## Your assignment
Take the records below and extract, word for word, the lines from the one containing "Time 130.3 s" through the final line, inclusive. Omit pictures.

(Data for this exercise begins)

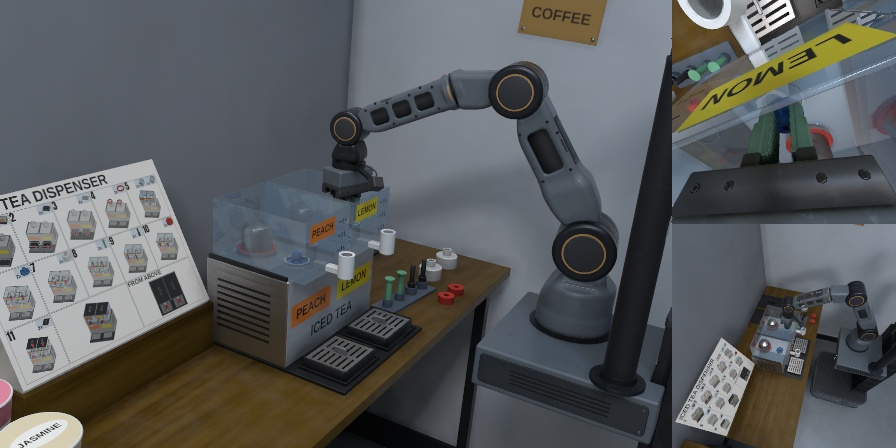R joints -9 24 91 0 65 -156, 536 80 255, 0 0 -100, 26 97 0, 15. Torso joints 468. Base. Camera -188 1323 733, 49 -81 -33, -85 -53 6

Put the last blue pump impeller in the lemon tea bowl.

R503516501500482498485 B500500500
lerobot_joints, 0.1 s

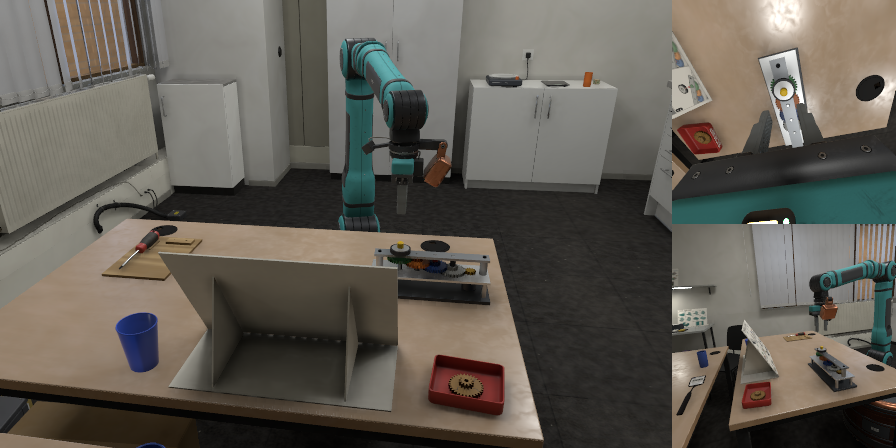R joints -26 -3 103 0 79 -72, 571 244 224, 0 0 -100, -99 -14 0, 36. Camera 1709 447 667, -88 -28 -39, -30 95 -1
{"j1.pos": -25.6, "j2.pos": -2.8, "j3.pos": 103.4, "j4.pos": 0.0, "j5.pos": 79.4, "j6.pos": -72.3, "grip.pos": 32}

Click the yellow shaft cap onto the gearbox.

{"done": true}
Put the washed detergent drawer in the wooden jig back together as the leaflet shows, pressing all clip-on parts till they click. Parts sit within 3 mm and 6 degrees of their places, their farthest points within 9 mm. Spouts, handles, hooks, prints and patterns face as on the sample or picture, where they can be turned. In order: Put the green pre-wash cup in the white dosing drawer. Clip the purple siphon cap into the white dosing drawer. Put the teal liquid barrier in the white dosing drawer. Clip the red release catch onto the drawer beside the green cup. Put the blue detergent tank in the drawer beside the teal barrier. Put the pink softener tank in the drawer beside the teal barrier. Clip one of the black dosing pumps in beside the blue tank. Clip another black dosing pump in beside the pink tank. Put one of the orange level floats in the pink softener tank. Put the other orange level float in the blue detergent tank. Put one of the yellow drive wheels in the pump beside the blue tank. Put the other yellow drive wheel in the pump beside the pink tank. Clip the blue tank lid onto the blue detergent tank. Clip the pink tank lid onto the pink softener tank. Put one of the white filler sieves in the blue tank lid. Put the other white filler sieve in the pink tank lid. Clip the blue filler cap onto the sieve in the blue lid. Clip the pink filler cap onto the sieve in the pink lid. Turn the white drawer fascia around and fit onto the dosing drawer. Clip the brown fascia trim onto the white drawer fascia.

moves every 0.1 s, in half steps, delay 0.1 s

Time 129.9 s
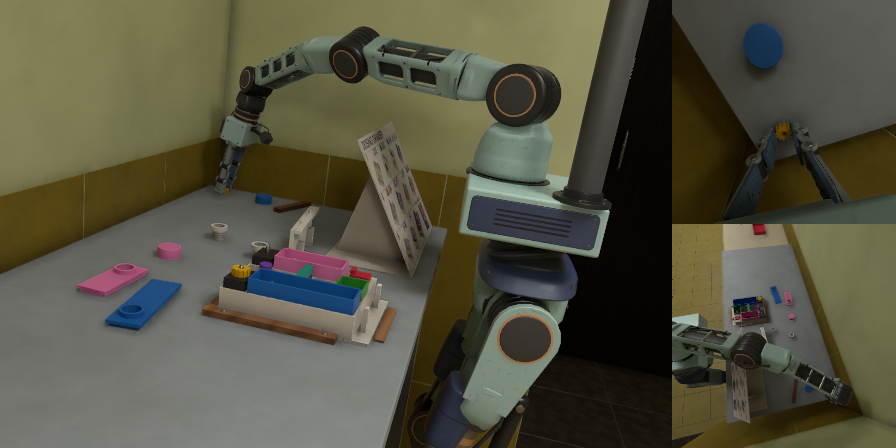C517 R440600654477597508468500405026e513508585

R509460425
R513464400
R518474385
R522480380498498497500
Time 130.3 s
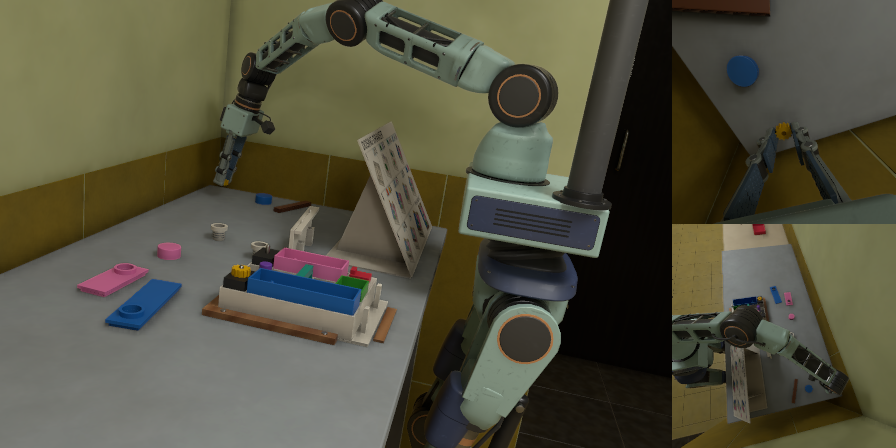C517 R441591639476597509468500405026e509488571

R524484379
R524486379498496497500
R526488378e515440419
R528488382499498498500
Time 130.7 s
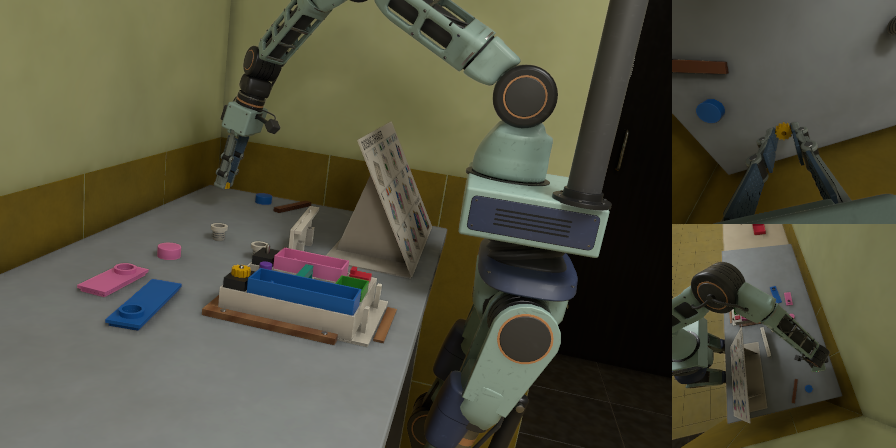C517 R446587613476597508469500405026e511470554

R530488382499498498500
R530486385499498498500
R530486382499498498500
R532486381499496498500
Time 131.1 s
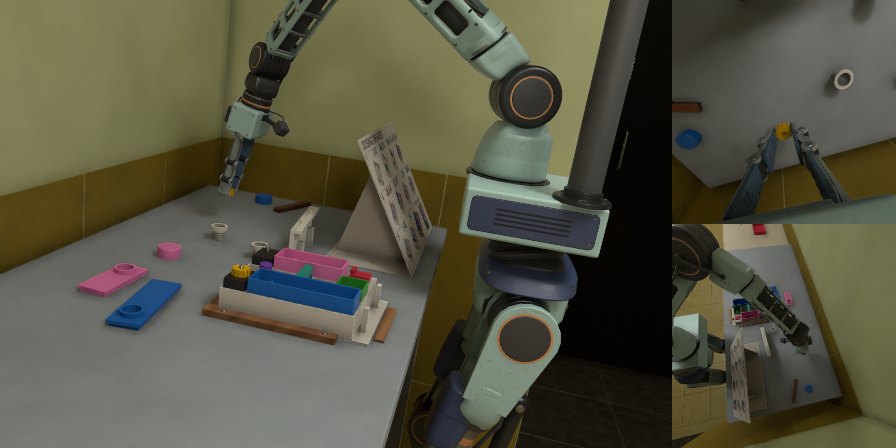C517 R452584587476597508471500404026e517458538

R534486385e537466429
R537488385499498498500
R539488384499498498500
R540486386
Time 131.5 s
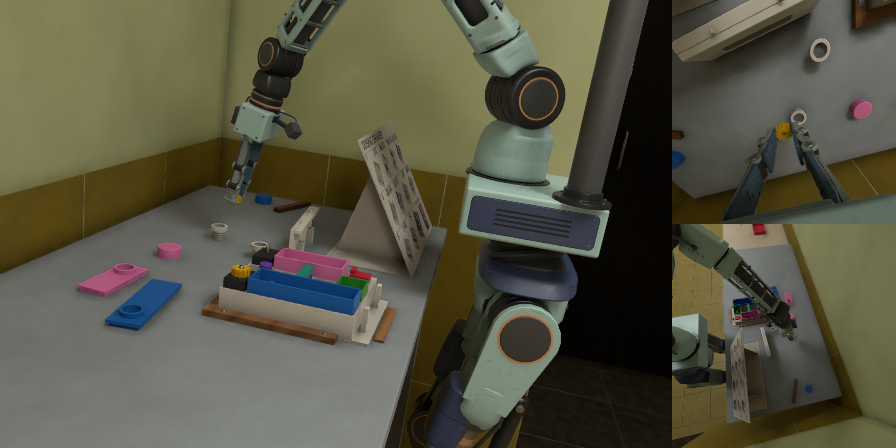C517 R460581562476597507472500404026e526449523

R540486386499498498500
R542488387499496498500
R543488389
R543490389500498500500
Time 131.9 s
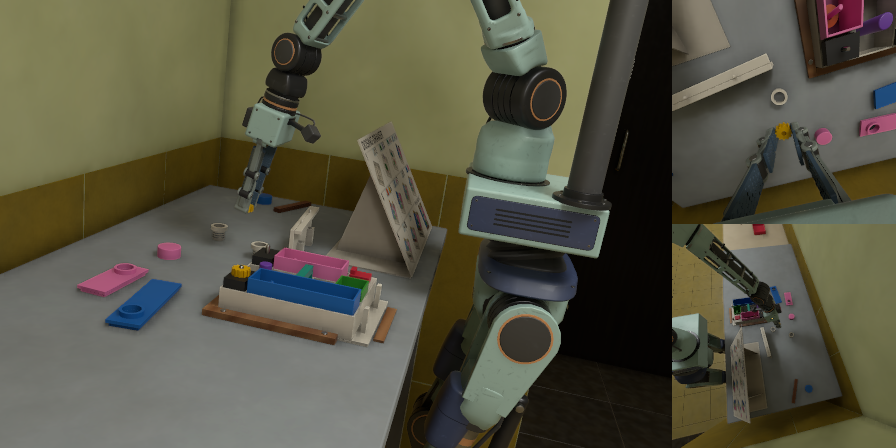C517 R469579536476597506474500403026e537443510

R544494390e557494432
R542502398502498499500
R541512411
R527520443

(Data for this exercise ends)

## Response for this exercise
Time 130.3 s
C517 R441591639476597509468500405026e509488571

R524484379
R524486379498496497500
R526488378e515440419
R528488382499498498500
Time 130.7 s
C517 R446587613476597508469500405026e511470554

R530488382499498498500
R530486385499498498500
R530486382499498498500
R532486381499496498500
Time 131.1 s
C517 R452584587476597508471500404026e517458538

R534486385e537466429
R537488385499498498500
R539488384499498498500
R540486386
Time 131.5 s
C517 R460581562476597507472500404026e526449523

R540486386499498498500
R542488387499496498500
R543488389
R543490389500498500500
Time 131.9 s
C517 R469579536476597506474500403026e537443510

R544494390e557494432
R542502398502498499500
R541512411
R527520443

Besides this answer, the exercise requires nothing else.